Inéligibilités relatives

Certains candidats aux fonctions électives locales peuvent être inéligibles dans les communes dans le ressort desquelles ils exercent leurs fonctions (6). Cette situation concerne notamment certains fonctionnaires ou agents.

Il en est ainsi, en particulier :

- des préfets et des sous-préfets ;

- des secrétaires généraux et des directeurs de cabinet de préfet ;

- des magistrats et des membres des tribunaux de commerce ;

- des fonctionnaires des corps actifs de la police nationale ;

- des comptables de deniers communaux ;

- des entrepreneurs de services municipaux ;

- de certains agents des conseils généraux et régionaux ;

- de certains agents chargés de la voirie ;

- des agents salariés de la commune ;

- de certains militaires (officiers de l’armée de terre, de mer ou de l’air).


Les incompatibilités


Incompatibilités avec certaines professions

Le Code électoral et le Code général des collectivités territoriales (CGCT) prévoient plusieurs situations d’incompatibilité visant certaines activités professionnelles.
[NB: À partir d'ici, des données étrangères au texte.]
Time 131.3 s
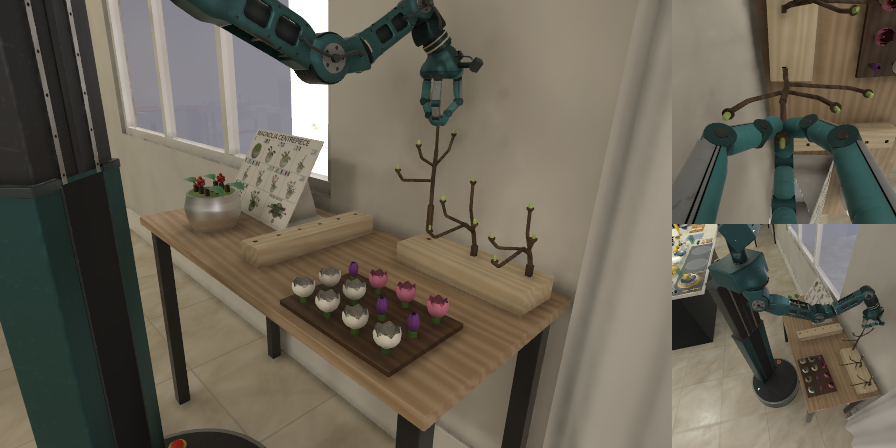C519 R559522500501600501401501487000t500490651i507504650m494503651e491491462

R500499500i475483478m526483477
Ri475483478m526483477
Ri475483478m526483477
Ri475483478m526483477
Il en est ainsi des fonctions :

- de militaire de carrière ou assimilé ;

- de directeur d’une régie communale dotée de la personnalité morale et de l’autonomie financière ou de la seule autonomie financière, dans une circonscription incluant la collectivité intéressée (7) ;

- de magistrat de l’ordre judiciaire (Cour de Cassation exclue), dans le ressort de la Cour d’appel à laquelle le magistrat est rattaché, membre du Conseil constitutionnel (8) et membre du Conseil Supérieur de l’Audiovisuel (9) ;

- de conciliateur de justice, dans le ressort de la Cour d’appel dans lequel il exerce ses fonctions (10).

Par ailleurs, le mandat de conseiller municipal est également incompatible avec les fonctions :

- de préfet ou de sous-préfet,

- de secrétaire général de préfecture,

- de fonctionnaire des corps d’autorité de la police nationale ;

- de représentant légal des établissements hospitaliers, maisons de retraite publiques et hospices publics communaux ou intercommunaux (11).

Lorsque le candidat exerçait son activité professionnelle préalablement à son élection, il dispose d’un délai de 10 jours (12), à compter de la proclamation des résultats, pour choisir entre son mandat ou son emploi. Si, à l’expiration de ce délai, l’intéressé n’a pas adressé de déclaration à leur supérieur hiérarchique, il est juridiquement présumé avoir renoncé à son mandat. En revanche, lorsqu’une incompatibilité professionnelle intervient postérieurement à l’élection du candidat, ce dernier s’expose à être déclaré démissionnaire de son mandat par le préfet, sans possibilité d’option (13).


Incompatibilités avec certains mandats électifs

Le Code électoral limite le nombre et la nature des mandats susceptibles d’être cumulés avec d’autres mandats ou fonctions électives. En pratique, le régime juridique applicable dépend de la nature des mandats détenus, de l’importance démographique de la collectivité, mais aussi des fonctions exécutives exercées par le candidat.


Incompatibilités résultant des liens de parenté

Dans les communes de plus de 500 habitants, plus de deux ascendants, descendants, frères et sœurs ne peuvent être simultanément membres du même conseil municipal (14). Cette disposition ne concerne toutefois pas les conjoints.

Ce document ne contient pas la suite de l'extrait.